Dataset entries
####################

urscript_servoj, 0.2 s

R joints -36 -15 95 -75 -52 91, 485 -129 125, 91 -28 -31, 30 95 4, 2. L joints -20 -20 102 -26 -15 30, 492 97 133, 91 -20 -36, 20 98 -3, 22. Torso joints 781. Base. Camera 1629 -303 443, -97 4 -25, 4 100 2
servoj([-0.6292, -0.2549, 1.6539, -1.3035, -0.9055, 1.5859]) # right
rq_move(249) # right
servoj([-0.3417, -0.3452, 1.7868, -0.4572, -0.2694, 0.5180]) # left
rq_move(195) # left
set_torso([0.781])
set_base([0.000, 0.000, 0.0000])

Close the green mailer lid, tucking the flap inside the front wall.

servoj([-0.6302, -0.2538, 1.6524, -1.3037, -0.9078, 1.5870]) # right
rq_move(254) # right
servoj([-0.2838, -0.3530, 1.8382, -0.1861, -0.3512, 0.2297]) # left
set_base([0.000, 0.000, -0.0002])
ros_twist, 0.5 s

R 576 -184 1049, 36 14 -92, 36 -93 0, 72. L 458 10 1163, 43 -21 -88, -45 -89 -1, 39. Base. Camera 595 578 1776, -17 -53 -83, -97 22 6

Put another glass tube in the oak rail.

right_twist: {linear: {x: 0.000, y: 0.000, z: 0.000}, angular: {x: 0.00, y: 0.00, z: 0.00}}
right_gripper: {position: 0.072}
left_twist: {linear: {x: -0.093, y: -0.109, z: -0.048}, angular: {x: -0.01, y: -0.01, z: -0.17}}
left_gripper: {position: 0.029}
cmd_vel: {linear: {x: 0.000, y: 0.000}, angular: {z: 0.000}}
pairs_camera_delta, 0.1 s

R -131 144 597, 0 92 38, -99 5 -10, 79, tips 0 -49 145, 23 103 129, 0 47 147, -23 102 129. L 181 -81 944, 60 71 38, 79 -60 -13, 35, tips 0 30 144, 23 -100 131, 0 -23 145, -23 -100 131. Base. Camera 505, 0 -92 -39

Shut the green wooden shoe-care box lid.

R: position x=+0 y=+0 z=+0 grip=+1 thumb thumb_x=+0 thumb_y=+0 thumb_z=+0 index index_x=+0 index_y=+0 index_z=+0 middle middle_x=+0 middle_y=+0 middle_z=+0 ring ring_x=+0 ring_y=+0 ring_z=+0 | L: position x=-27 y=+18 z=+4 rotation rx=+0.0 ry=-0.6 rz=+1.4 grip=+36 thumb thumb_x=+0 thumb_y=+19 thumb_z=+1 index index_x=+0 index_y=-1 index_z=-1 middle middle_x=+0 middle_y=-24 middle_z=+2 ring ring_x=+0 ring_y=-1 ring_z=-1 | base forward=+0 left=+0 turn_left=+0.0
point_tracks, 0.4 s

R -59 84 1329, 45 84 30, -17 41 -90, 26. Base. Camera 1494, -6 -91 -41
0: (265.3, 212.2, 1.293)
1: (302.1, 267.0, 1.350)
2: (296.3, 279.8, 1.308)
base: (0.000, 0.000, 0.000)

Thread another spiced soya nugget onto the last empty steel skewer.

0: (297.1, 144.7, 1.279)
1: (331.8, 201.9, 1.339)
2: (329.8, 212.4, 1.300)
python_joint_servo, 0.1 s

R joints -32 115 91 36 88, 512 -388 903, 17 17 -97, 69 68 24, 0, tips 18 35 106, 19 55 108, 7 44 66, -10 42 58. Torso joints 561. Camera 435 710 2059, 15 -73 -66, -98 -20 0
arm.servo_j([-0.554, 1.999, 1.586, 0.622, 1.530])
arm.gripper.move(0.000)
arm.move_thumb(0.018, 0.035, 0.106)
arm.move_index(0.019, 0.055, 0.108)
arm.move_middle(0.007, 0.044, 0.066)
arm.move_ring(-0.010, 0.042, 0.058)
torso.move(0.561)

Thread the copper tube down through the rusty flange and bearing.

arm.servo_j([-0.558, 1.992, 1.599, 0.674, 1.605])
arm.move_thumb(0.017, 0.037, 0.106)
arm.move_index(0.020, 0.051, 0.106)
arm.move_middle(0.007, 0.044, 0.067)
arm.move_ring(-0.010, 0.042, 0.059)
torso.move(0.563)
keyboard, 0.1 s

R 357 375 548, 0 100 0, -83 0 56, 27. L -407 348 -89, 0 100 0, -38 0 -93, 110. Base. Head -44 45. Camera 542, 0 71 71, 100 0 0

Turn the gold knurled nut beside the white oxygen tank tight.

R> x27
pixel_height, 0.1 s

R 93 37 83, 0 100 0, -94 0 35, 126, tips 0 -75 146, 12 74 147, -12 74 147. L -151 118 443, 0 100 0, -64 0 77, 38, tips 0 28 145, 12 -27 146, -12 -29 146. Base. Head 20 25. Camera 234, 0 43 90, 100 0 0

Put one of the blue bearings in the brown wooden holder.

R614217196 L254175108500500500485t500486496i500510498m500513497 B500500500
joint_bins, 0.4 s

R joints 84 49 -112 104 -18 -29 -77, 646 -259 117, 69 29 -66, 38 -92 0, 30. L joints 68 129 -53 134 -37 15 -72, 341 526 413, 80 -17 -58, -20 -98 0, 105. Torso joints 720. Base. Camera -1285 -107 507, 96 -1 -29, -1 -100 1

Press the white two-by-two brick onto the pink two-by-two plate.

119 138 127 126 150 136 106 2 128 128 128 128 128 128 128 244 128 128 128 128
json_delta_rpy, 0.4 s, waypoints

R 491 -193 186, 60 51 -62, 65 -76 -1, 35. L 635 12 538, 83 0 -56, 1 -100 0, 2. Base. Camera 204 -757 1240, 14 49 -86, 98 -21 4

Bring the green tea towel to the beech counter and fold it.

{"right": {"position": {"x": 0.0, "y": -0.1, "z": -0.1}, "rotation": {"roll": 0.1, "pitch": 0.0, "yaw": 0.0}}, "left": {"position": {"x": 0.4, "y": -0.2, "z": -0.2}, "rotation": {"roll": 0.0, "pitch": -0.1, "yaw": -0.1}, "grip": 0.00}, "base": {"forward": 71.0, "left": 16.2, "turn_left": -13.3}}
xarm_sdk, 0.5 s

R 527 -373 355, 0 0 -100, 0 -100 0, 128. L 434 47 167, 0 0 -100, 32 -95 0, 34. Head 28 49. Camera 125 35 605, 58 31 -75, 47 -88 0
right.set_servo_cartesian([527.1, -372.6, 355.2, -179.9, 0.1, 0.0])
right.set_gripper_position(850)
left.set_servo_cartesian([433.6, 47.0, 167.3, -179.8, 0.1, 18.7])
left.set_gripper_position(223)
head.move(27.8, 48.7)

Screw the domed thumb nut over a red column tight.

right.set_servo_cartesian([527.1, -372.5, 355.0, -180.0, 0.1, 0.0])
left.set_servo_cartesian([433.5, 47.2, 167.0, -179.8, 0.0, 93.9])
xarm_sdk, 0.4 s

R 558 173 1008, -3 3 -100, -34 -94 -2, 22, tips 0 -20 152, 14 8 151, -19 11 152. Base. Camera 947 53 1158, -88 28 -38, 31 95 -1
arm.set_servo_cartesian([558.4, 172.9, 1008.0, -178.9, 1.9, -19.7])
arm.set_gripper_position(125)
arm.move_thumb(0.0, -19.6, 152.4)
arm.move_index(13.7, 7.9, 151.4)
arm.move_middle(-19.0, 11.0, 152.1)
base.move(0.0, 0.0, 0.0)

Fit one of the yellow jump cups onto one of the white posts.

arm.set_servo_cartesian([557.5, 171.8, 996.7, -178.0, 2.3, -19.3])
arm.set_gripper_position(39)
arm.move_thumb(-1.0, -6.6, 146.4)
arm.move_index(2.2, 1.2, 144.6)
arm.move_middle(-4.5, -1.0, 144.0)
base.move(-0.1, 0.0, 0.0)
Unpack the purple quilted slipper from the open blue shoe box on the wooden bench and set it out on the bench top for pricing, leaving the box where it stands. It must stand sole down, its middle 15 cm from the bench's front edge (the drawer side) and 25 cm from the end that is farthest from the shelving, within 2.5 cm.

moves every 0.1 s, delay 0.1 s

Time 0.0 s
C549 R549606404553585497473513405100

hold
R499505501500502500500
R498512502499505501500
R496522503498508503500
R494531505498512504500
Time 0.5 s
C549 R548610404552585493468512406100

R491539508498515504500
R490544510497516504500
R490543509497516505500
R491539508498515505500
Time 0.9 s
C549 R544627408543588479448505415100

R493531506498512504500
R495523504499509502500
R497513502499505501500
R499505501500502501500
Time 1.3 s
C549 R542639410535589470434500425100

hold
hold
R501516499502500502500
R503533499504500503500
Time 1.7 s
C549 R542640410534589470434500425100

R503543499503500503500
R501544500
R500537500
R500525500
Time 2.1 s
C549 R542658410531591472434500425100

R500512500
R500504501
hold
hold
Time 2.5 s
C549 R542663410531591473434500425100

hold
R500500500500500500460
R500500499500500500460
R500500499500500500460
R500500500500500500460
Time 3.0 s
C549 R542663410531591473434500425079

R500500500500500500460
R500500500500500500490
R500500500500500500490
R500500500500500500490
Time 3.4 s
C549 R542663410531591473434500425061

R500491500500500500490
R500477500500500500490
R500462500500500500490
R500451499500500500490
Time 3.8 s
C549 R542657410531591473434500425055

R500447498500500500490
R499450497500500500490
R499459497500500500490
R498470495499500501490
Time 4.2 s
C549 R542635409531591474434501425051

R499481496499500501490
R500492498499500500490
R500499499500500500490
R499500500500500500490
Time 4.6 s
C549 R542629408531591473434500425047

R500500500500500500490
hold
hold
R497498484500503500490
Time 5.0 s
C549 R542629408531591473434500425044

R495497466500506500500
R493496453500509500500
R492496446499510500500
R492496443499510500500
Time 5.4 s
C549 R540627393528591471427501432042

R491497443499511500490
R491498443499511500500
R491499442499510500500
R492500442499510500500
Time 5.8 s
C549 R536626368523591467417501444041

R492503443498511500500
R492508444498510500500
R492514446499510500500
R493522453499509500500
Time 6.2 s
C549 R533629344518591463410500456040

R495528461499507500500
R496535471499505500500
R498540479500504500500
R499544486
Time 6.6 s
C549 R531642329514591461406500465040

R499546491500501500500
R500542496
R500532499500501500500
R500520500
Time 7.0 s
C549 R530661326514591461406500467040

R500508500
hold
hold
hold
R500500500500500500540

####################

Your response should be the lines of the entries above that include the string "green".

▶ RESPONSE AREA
Close the green mailer lid, tucking the flap inside the front wall.
Shut the green wooden shoe-care box lid.
Bring the green tea towel to the beech counter and fold it.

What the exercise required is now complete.